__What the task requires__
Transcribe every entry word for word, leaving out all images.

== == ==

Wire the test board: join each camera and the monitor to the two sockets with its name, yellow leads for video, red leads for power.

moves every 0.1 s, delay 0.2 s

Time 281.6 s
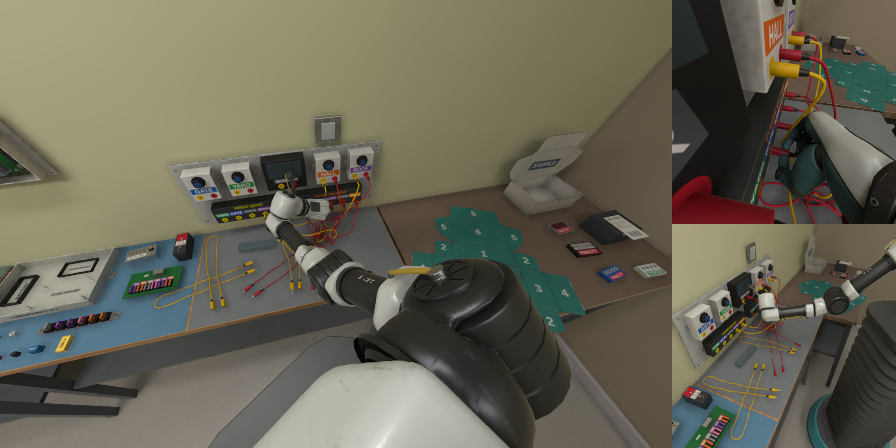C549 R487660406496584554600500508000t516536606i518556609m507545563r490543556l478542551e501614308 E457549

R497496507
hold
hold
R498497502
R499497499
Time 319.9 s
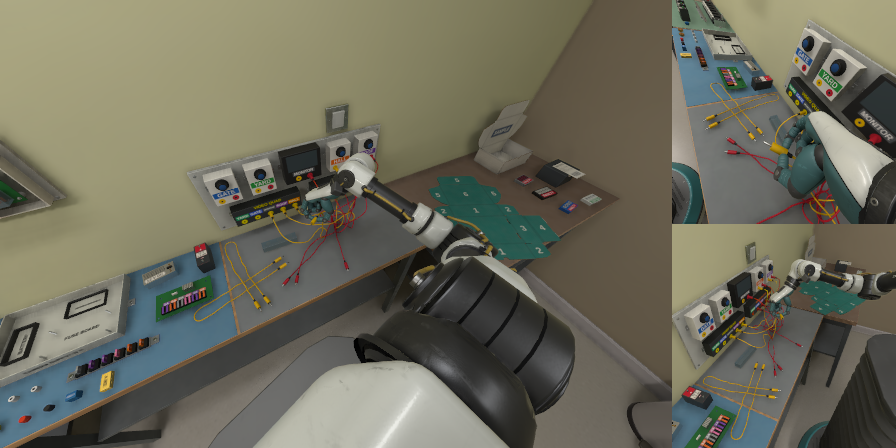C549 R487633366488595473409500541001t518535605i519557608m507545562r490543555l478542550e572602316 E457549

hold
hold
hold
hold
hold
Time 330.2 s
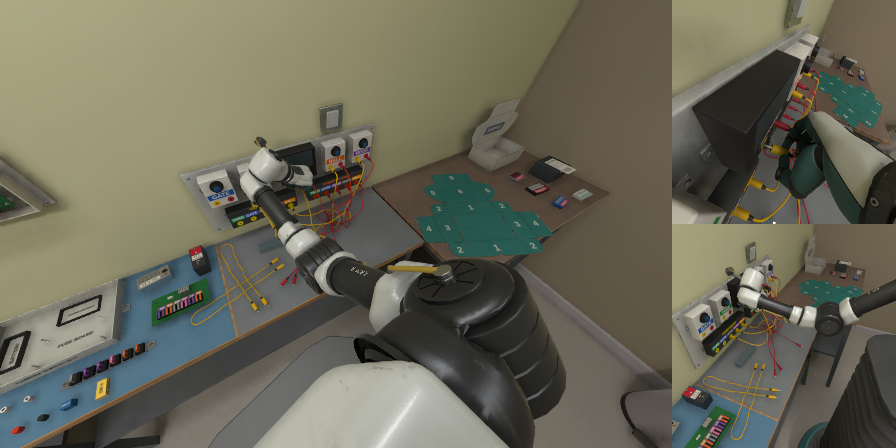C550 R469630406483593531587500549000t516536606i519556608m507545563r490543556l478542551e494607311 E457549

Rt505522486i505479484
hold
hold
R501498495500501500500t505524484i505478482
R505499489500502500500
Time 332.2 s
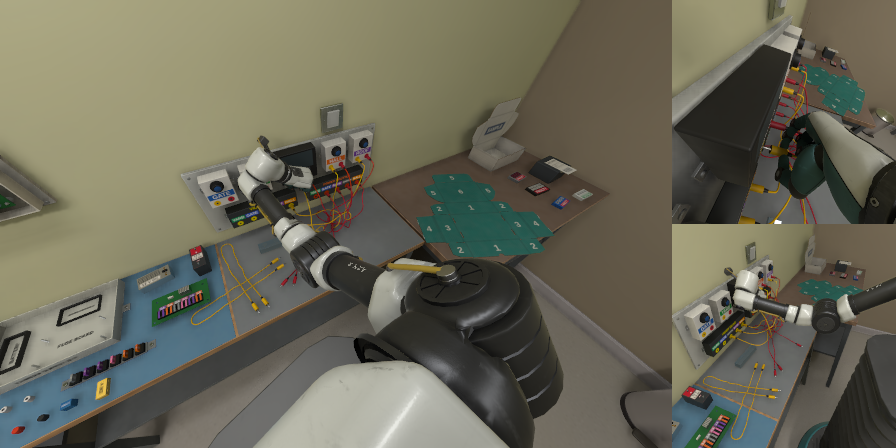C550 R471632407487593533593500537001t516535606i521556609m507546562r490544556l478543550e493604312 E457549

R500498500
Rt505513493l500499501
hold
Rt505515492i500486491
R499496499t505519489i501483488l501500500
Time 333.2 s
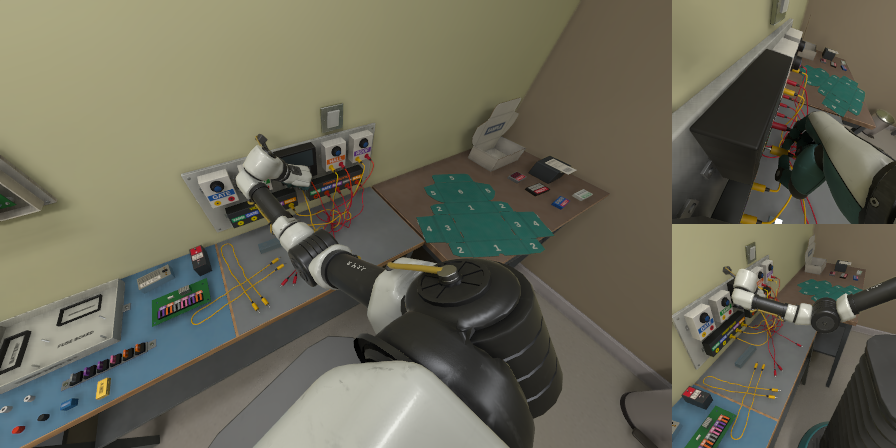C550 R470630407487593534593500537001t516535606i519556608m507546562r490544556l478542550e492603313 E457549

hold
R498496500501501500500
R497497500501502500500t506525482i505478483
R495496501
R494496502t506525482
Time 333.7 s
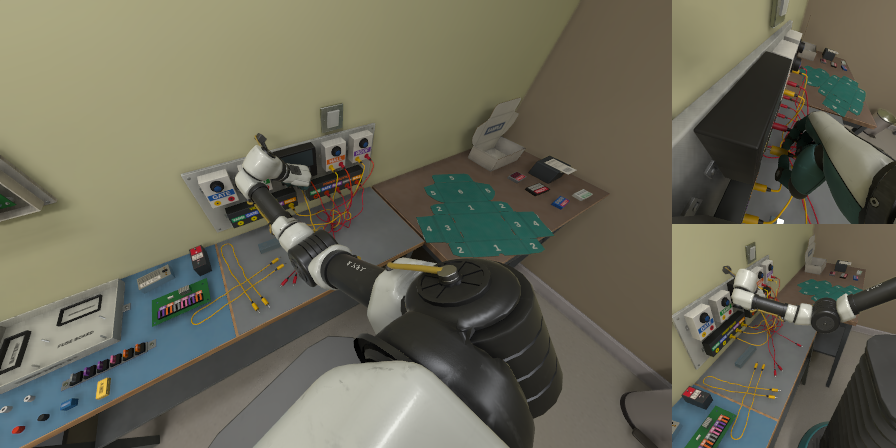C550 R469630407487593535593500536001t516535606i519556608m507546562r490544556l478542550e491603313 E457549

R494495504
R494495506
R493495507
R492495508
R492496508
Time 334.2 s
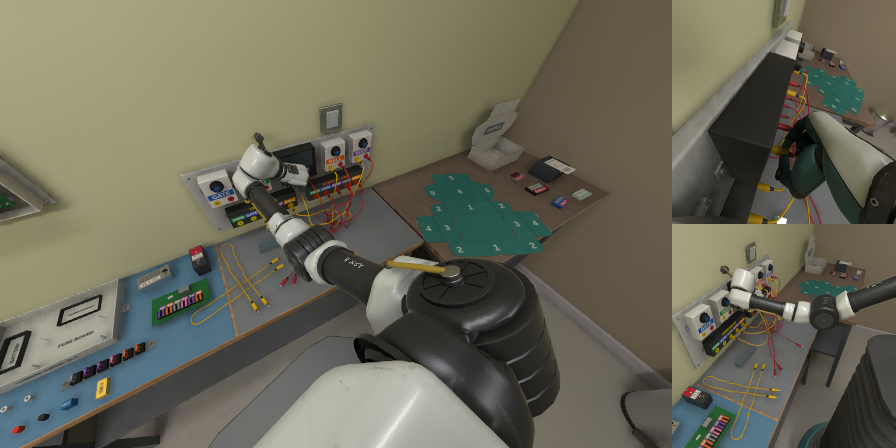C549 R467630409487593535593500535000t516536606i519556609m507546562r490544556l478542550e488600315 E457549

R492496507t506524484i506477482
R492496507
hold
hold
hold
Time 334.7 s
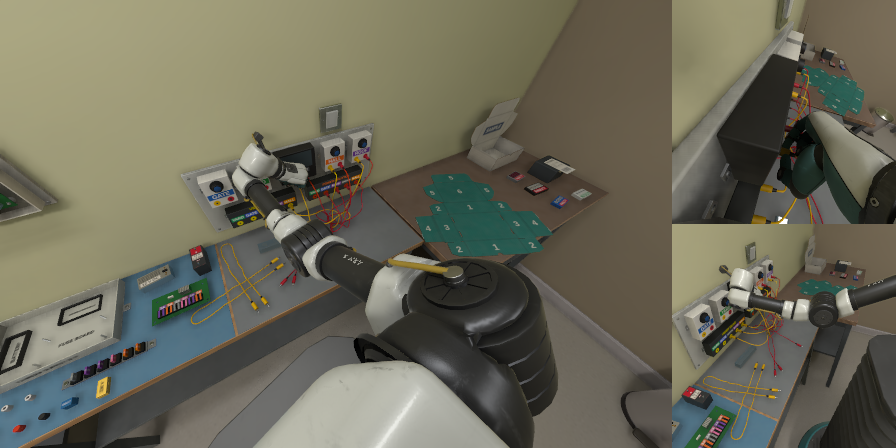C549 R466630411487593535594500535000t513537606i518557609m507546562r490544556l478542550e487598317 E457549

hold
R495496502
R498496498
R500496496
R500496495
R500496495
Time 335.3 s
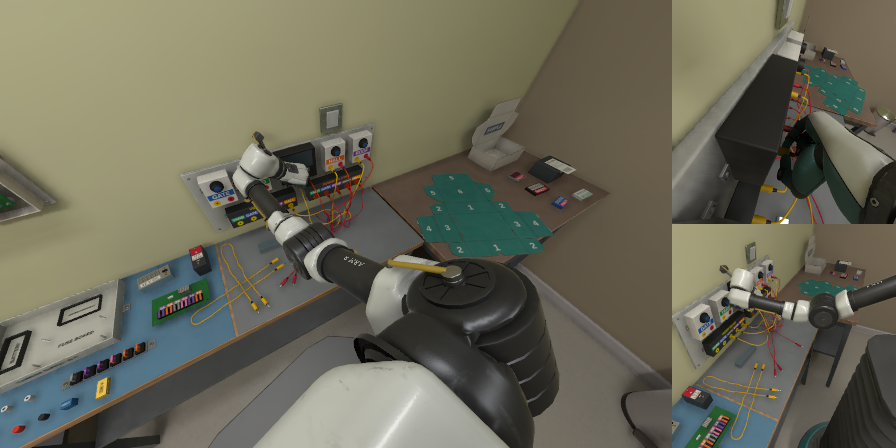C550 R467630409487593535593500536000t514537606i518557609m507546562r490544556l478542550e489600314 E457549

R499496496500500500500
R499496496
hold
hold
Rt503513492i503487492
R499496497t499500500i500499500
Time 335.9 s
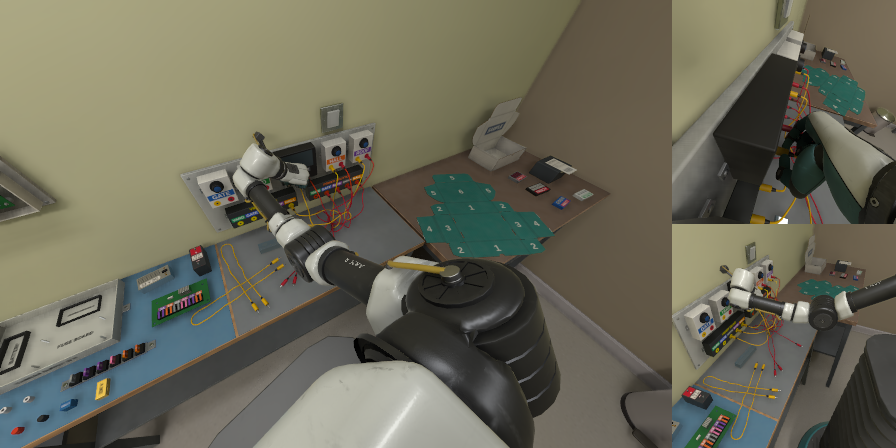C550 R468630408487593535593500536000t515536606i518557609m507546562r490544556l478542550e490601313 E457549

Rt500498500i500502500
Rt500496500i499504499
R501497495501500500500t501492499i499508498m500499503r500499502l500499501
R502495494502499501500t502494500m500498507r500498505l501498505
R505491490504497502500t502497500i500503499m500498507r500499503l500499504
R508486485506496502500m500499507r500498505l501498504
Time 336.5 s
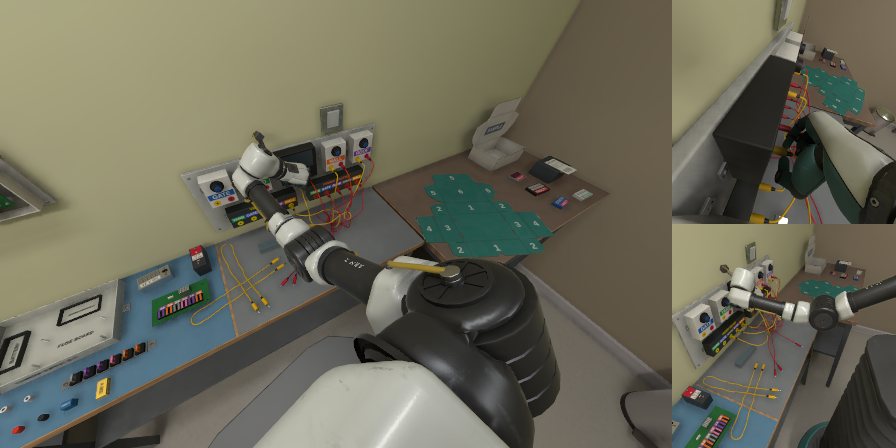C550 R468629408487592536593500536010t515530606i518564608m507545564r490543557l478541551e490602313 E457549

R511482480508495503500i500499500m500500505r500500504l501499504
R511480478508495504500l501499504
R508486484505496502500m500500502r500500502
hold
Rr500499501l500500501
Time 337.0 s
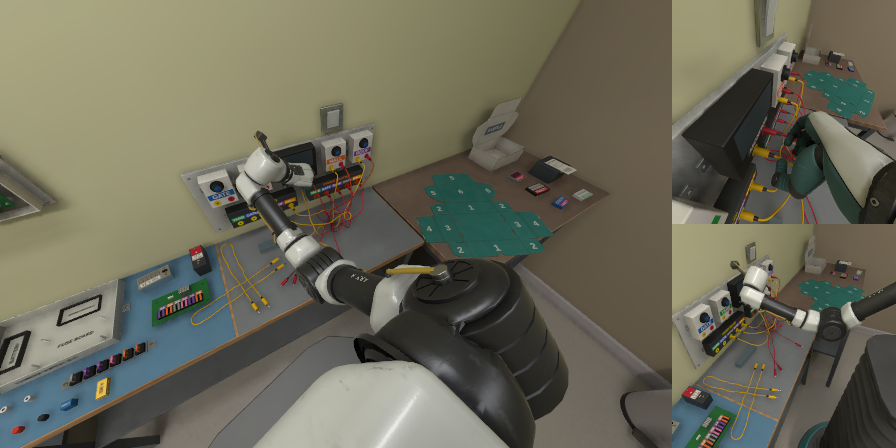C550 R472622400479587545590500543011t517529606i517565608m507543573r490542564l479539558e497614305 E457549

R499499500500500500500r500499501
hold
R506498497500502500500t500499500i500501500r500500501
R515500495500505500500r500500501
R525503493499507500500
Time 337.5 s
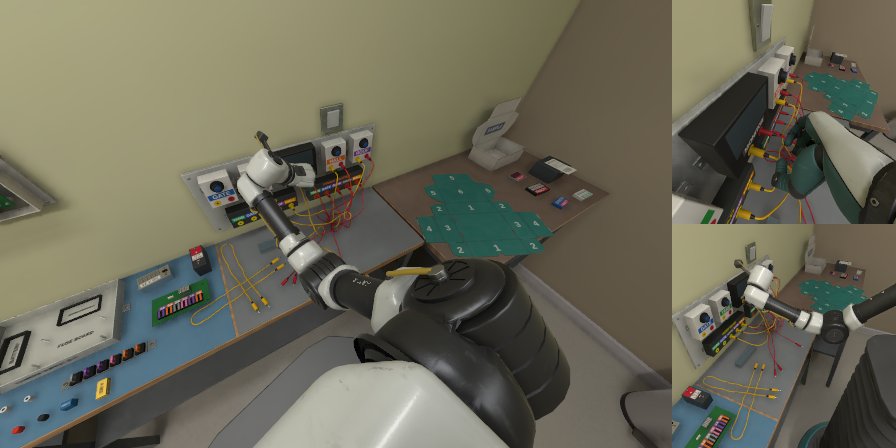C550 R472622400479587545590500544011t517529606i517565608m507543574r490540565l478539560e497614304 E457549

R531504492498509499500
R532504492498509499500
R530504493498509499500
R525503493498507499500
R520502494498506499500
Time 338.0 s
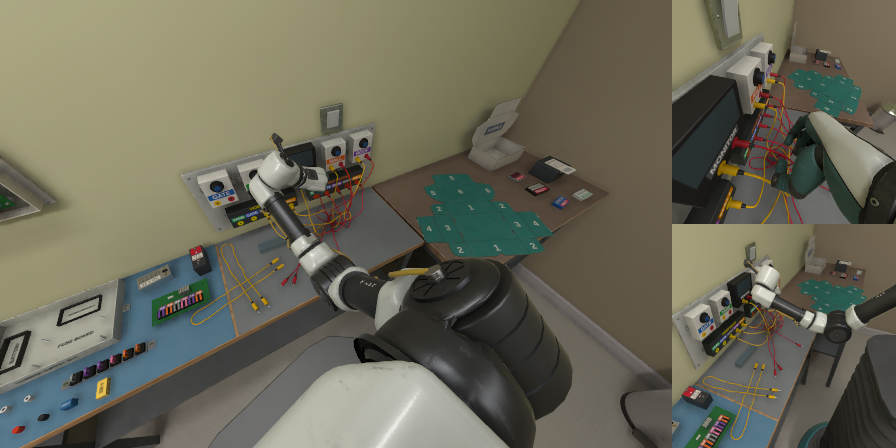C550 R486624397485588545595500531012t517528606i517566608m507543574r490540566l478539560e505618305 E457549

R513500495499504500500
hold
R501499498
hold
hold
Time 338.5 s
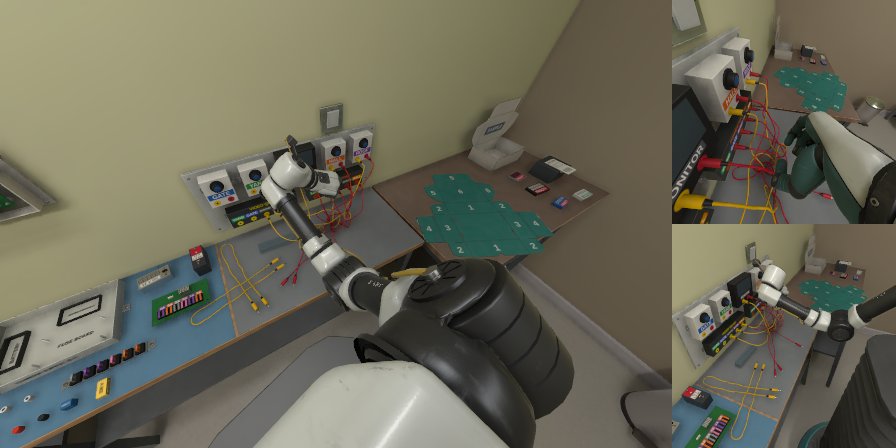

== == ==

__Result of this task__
Wire the test board: join each camera and the monitor to the two sockets with its name, yellow leads for video, red leads for power.

moves every 0.1 s, delay 0.2 s

Time 281.6 s
C549 R487660406496584554600500508000t516536606i518556609m507545563r490543556l478542551e501614308 E457549

R497496507
hold
hold
R498497502
R499497499
Time 319.9 s
C549 R487633366488595473409500541001t518535605i519557608m507545562r490543555l478542550e572602316 E457549

hold
hold
hold
hold
hold
Time 330.2 s
C550 R469630406483593531587500549000t516536606i519556608m507545563r490543556l478542551e494607311 E457549

Rt505522486i505479484
hold
hold
R501498495500501500500t505524484i505478482
R505499489500502500500
Time 332.2 s
C550 R471632407487593533593500537001t516535606i521556609m507546562r490544556l478543550e493604312 E457549

R500498500
Rt505513493l500499501
hold
Rt505515492i500486491
R499496499t505519489i501483488l501500500
Time 333.2 s
C550 R470630407487593534593500537001t516535606i519556608m507546562r490544556l478542550e492603313 E457549

hold
R498496500501501500500
R497497500501502500500t506525482i505478483
R495496501
R494496502t506525482
Time 333.7 s
C550 R469630407487593535593500536001t516535606i519556608m507546562r490544556l478542550e491603313 E457549

R494495504
R494495506
R493495507
R492495508
R492496508
Time 334.2 s
C549 R467630409487593535593500535000t516536606i519556609m507546562r490544556l478542550e488600315 E457549

R492496507t506524484i506477482
R492496507
hold
hold
hold
Time 334.7 s
C549 R466630411487593535594500535000t513537606i518557609m507546562r490544556l478542550e487598317 E457549

hold
R495496502
R498496498
R500496496
R500496495
R500496495
Time 335.3 s
C550 R467630409487593535593500536000t514537606i518557609m507546562r490544556l478542550e489600314 E457549

R499496496500500500500
R499496496
hold
hold
Rt503513492i503487492
R499496497t499500500i500499500
Time 335.9 s
C550 R468630408487593535593500536000t515536606i518557609m507546562r490544556l478542550e490601313 E457549

Rt500498500i500502500
Rt500496500i499504499
R501497495501500500500t501492499i499508498m500499503r500499502l500499501
R502495494502499501500t502494500m500498507r500498505l501498505
R505491490504497502500t502497500i500503499m500498507r500499503l500499504
R508486485506496502500m500499507r500498505l501498504
Time 336.5 s
C550 R468629408487592536593500536010t515530606i518564608m507545564r490543557l478541551e490602313 E457549

R511482480508495503500i500499500m500500505r500500504l501499504
R511480478508495504500l501499504
R508486484505496502500m500500502r500500502
hold
Rr500499501l500500501
Time 337.0 s
C550 R472622400479587545590500543011t517529606i517565608m507543573r490542564l479539558e497614305 E457549

R499499500500500500500r500499501
hold
R506498497500502500500t500499500i500501500r500500501
R515500495500505500500r500500501
R525503493499507500500
Time 337.5 s
C550 R472622400479587545590500544011t517529606i517565608m507543574r490540565l478539560e497614304 E457549

R531504492498509499500
R532504492498509499500
R530504493498509499500
R525503493498507499500
R520502494498506499500
Time 338.0 s
C550 R486624397485588545595500531012t517528606i517566608m507543574r490540566l478539560e505618305 E457549

R513500495499504500500
hold
R501499498
hold
hold
Time 338.5 s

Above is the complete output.